You don’t have to look too hard to find backing for the notion that some malpractice claims lack merit. A 2006 New England Journal of Medicine study reviewed a random sample of 1,452 claims from five malpractice insurers. Its authors found that 37 percent of these cases involved no errors, and 3 percent involved no verifiable injuries.

It’s also undeniable that defending against malpractice suits gets costly. Other research shows that providers and hospitals spent $81,000 to $107,000 (in 2008 dollars) to defend cases that went to verdict, on average. Even defending claims that were dropped, withdrawn or dismissed cost $15,000 per claim.

But it is not so clear that the best way to solve malpractice lawsuits is through changes focused on the legal system rather than the medical one.

The same 2006 N.E.J.M. study also found that, in many ways, the malpractice system works reasonably well. Most claims without errors or injuries didn’t result in payments, and most claims with errors did.

A study published last month in the American Journal of Health Economics explored the link between malpractice suits and metrics known as Patient Safety Indicators (P.S.I.). These indicators, developed and released by the Agency for Healthcare Research and Quality in 2003, are intended to quantify harmful events in the health care system. These events are thought to be preventable by changes at the level of the physician, the hospital or the system itself.

The study’s researchers combined a number of data sets from Florida and Texas to see how the rates of 17 indicators were related to malpractice claims for hospitals. Their hypothesis was straightforward: Patient Safety Indicators are a reasonable measure of safety; poor safety makes medical errors more likely; and medical errors lead to malpractice claims.

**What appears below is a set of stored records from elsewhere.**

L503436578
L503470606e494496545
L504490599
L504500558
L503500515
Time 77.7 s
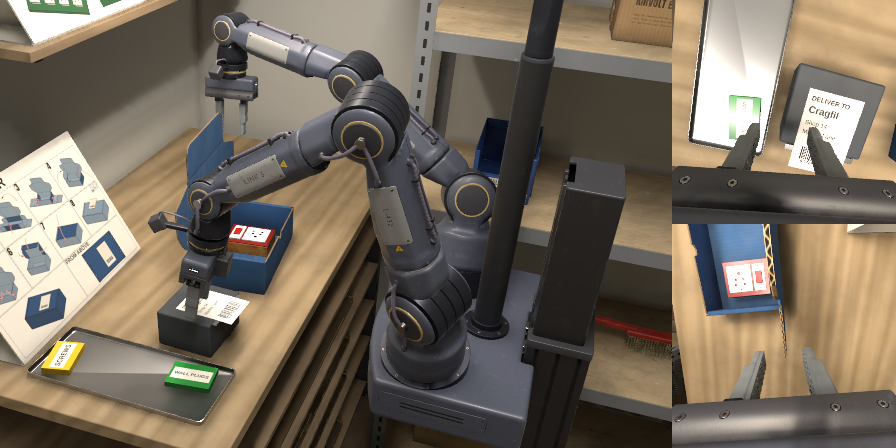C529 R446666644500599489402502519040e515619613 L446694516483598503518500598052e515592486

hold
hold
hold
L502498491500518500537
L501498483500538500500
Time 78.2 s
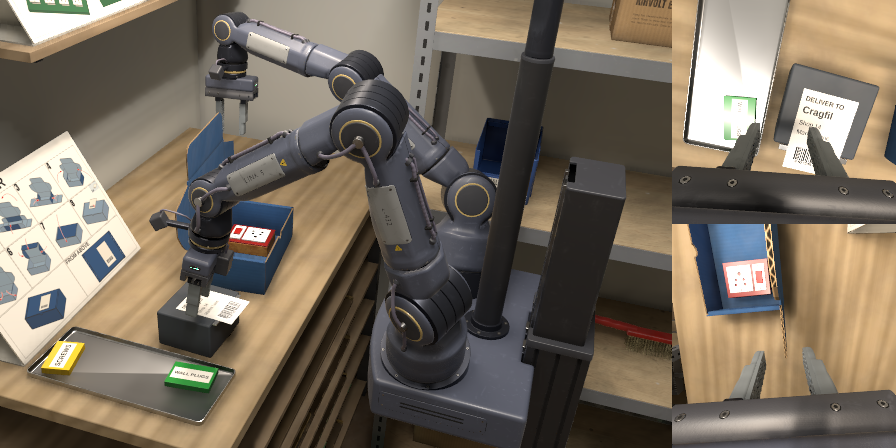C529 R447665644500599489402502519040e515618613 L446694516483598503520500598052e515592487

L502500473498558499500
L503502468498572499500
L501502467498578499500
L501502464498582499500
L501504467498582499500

It turns out that hospitals differed quite broadly in P.S.I. rates. In Florida, among the larger hospitals, adverse events ranged from 55 to 390 per 10,000 discharges. The researchers also found a strong correlation between P.S.I. rates and the rates of malpractice claims.

Bernard Black, one of the authors of the study and a professor at Northwestern’s school of law, said that even small changes in patient safety helped a lot: “Moving a hospital from roughly the 33rd percentile (worse than two-thirds of other hospitals) to the 67th percentile (better than two-thirds of other hospitals) reduces the rate of lawsuits by 16 percent. This level of improvement should be achievable.”

This research is not the last word on this subject, of course. Patient Safety Indicators, while widely accepted as measures of safety and quality, are imperfect. This study includes only two states, with hospital-level data available only in Florida. The study wasn’t a randomized controlled trial, and causality isn’t assured.

Causation is likely, though, because reverse causality doesn’t make much sense — it’s hard to see how higher malpractice rates would lead hospitals to pay less attention to safety.

The study points to a significant link between measures of quality and safety and malpractice claims, suggesting that taking steps to improve patient safety should reduce the risk of lawsuits. Such measures would also probably improve outcomes for patients — a good in itself.

Too often, efforts to fight undeniable problems in the malpractice system start from the assumption that there are too many cases, that they’re not “real,” and that we need to come up with solutions to limit them. But what the data suggest is that improving medical practices may be a more effective approach than passing new laws.